March 2005

In this issue:

This month is the first in a multi-part publication on  X-R charts. This month we introduce the chart and provide the steps in constructing an  X-R chart. Next month, we will look at a detailed example of an  X-R chart. The  X-R chart is a type of control chart that can be used with variables data. Like most other variables control charts, it is actually two charts. One chart is for subgroup averages ( X). The other chart is for subgroup ranges (R). These charts are a very powerful tool for monitoring variation in a process and detecting changes in either the average or the amount of variation in the process.

### Introduction to  X-R Charts Suppose you are a member of a bowling team. You bowl three games a night once a week in a bowling league. You are interested in determining if you are improving your bowling game. What are some different approaches you could use? One idea is that you could plot the score from each game. However, you are more interested in what your average score is on a given night. So another idea is to plot the average of the three games each night. You definitely would like to increase that average over time. You are also interested in being more consistent, i.e., not having one great game followed by a poor one. Thus, another idea is to keep track of the range in scores for the three games each night. In situations such as this (when you want to monitor averages over time but still keep track of the variation between individual results), the  X-R chart is very useful.

The  X-R chart is a method of looking at two different sources of variation. One source is the variation in subgroup averages. The other source is the variation within a subgroup. Consider the bowling example above. You have data available on a fairly frequent basis (three games each week). You can also rationally subgroup the data. The three individual games you bowl on one night can be used to form a subgroup.

Continuing with the bowling example, suppose that one night your three bowling scores are 169, 155, and 189. These three scores form a subgroup. You can calculate the range of this subgroup by subtracting the minimum score from the maximum score. Thus the range is:

Range = Maximum - Minimum = 189 - 155 = 34

You can plot this value on a range (R) chart. This is done for each subgroup (one night of bowling three games). The range chart shows how much variation there is within each subgroup, i.e., the amount of variation in your bowling scores on one night. You would like this variation to be small and be consistent over time.

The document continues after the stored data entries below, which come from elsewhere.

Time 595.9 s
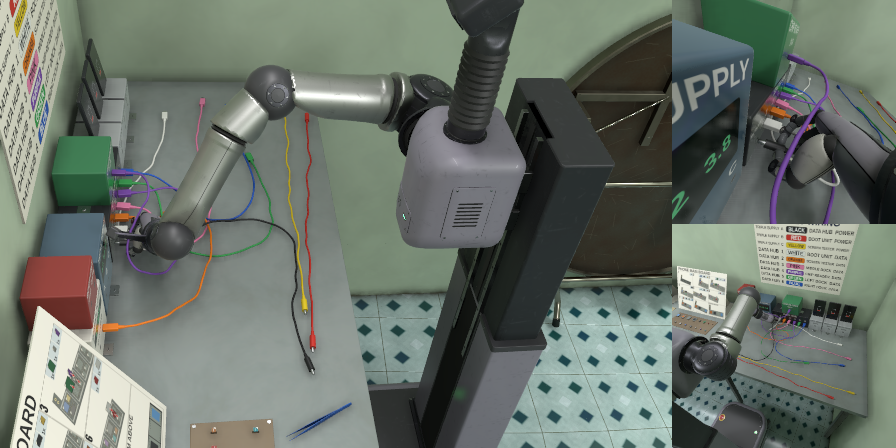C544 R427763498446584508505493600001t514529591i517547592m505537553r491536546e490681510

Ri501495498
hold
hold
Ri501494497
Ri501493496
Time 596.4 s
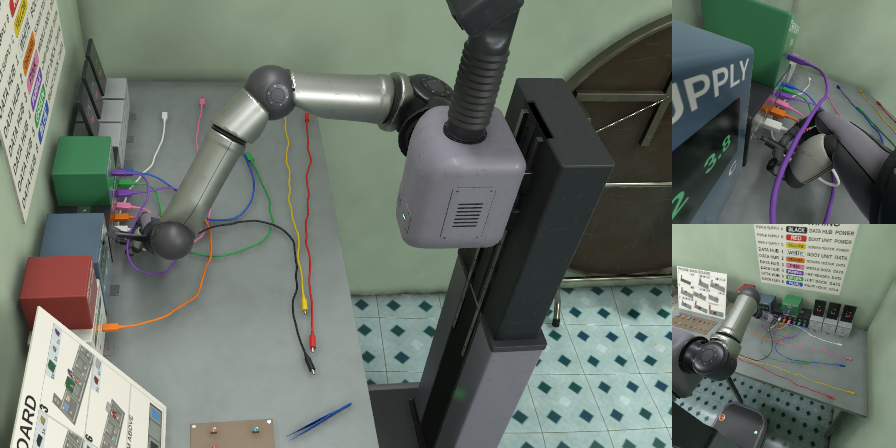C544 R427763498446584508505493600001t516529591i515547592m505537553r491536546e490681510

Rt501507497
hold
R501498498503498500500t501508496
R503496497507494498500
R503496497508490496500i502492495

The chart for averages ( X) presents a different variation than the range chart. Using the three scores above, you can calculate an average score for the night by taking the average of the three individual scores. The subgroup average is:

X = (169+155+189)/3 = 171

You can plot this value on the  X chart. This is done for each subgroup. The  X chart shows how much week-to-week variation there is in your weekly average bowling score. You would like this variation to be small and be consistent over time. This permits you to predict what your average score will be on any night, within certain limits.

The figure below is an example of the  X-R chart for this bowling example. The top part of the figure is the X chart. Each weekly average bowling score (i.e., the average of the three individual games) is plotted. The overall average (Xdbar = X double bar) has been calculated and plotted as a solid line. Xdbar is the average of all the subgroup averages. Upper and lower control limits have also been calculated and plotted. The X chart is in statistical control. The lower part of the figure is the range (R) chart. The range is plotted for each week. The average range and control limits have been calculated and plotted. The range is also in statistical control.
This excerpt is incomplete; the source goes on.